爷爷躺在藤椅上看电视,天花板上的电风扇转得晃悠悠的,让人害怕会从头上掉下来。
    一见她进来爷爷很是意外,连忙起来了:“这么热天你怎么来了?要不要喝饮料?有橘子水。”
    言菡摇了摇头,爷爷却还是走到前面拉开了冰箱门,翻找了半天,拿出了瓶玻璃装的芬达,又找出了一根棒冰塞进了她手里:“家里好吃的都给你弟弟吃光了,每天来这里翻,尝尝这个。”
    这是世面上最普通的盐水棒冰,一块钱一根吧。言菡拨开了塑料纸咬了两口,心里很不是滋味。
    “爷爷,上次小叔说你翻修房子要五万块钱,我虽然没有这么多,不过,平常零零碎碎也攒了一点,”她从包里取出了一叠钱,“这是一万块,你拿着凑合着用,也算是我和我爸妈的一点小心意。”
    爷爷怔了一下,忽然一下生气了:“拿什么拿!冠武那小子就是个混蛋,居然动脑筋要让还在读书的侄女出翻修钱,说出去被人笑掉大牙,家里的大人这都是死了啊!那天大过年的我也不想骂他,还有你奶奶,成天就是知道骂你妈,我看老二媳妇也没比你妈好多少,整就是个欺软怕硬的货色!”
    他的声音又响又凶,言菡被吓了一大跳,手一抖,差点把棒冰掉在了地上:“爷爷……你别生气……我妈过得太苦了,家里现在也还有债要还,其实过得并不宽裕,这是我赚来的零花钱,你别嫌弃少就好了。”
    爷爷盯着她的脸看了好一会儿,忽然跌坐在了椅子上,一双满是裂痕的手捂住了脸,破碎的哽咽声从指缝里泄露了出来:“小菡,其实爷爷后悔了很多年了,冠文为啥会出事,就是因为你奶奶给闹腾的,硬生生把他给逼走了,我要是那时候能管着这个老太婆一点就好了,我们这一家人也不会弄成这个样子……”
    言菡的眼圈红了,是啊,要是当初言冠文没走,现在一家人虽然不能大富大贵,可也应该小康幸福。
    爷爷一定不肯收钱,两个人推搡了一会儿,言菡把袋子丢下就跑了。路过小店门口,那只杂毛狗也不知道是不是认识她了,呲着牙追着她跑,还一叠声地叫唤着,言菡被吓得魂飞魄散,再也顾不得其他了,朝着宁则然的轿车狼狈地飞奔而去。

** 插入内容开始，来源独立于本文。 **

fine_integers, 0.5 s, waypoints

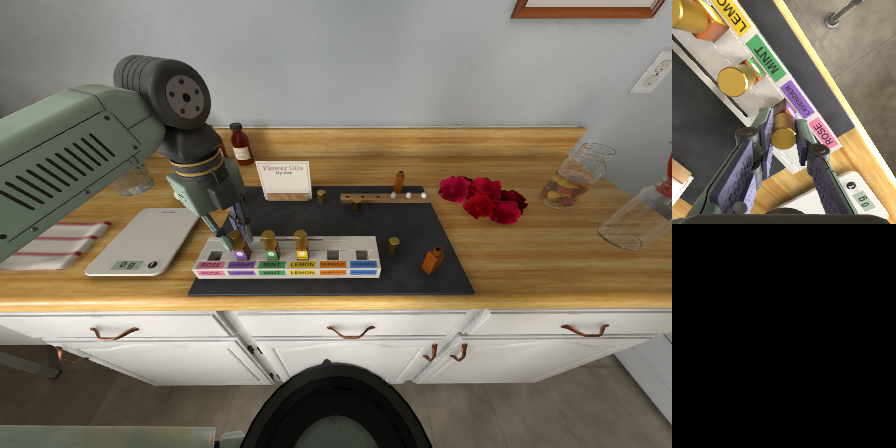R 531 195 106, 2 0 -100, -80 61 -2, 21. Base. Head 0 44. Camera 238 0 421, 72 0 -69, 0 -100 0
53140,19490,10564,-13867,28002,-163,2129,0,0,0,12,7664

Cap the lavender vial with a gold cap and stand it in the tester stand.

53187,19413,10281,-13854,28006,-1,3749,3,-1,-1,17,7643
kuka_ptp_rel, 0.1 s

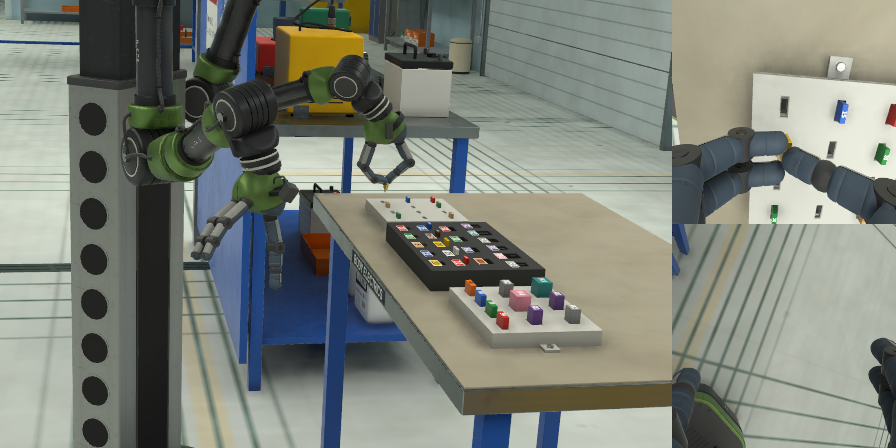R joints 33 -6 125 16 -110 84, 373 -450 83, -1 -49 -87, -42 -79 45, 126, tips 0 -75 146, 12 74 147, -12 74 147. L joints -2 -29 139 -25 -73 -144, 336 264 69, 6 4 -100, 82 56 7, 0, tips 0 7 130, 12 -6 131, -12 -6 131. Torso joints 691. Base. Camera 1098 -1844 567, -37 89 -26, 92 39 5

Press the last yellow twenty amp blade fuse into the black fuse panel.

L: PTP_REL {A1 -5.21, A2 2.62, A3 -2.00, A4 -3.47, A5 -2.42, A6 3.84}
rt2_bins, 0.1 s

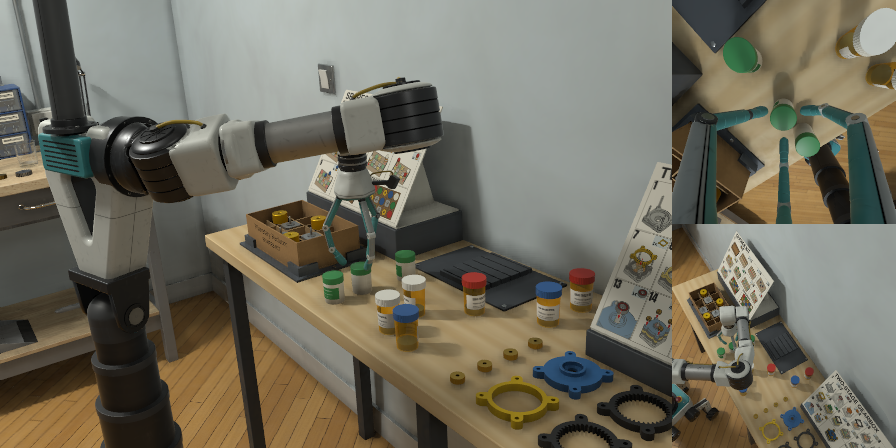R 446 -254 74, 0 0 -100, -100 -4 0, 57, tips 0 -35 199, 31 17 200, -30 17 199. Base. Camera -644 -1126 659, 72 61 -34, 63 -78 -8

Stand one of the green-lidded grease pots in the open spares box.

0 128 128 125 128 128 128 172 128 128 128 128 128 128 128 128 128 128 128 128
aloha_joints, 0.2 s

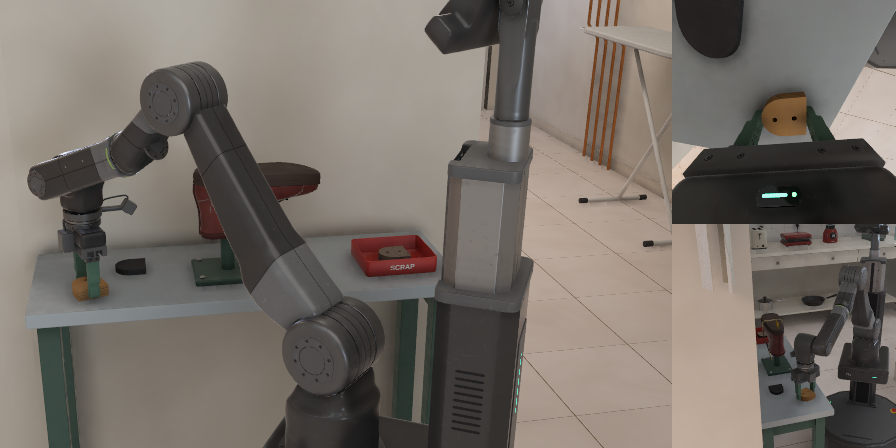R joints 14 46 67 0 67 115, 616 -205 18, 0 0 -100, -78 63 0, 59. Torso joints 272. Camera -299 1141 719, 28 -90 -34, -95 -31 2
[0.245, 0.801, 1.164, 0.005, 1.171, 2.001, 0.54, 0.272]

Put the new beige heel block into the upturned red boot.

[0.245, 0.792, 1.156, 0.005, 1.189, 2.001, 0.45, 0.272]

    一个高大的身影从身边一闪而过,就好像一道坚实的屏障,挡在了言菡面前。宁则然轻叱了一声,眼神冷厉,朝着杂毛狗挥了挥拳头,杂毛狗“嗷”的一下顿住了。
    言菡揪着宁则然的后背,清晰地感受到了被衣服包裹着的肌肉虬结勃发的力量,一颗紧绷的心渐渐安放了下来。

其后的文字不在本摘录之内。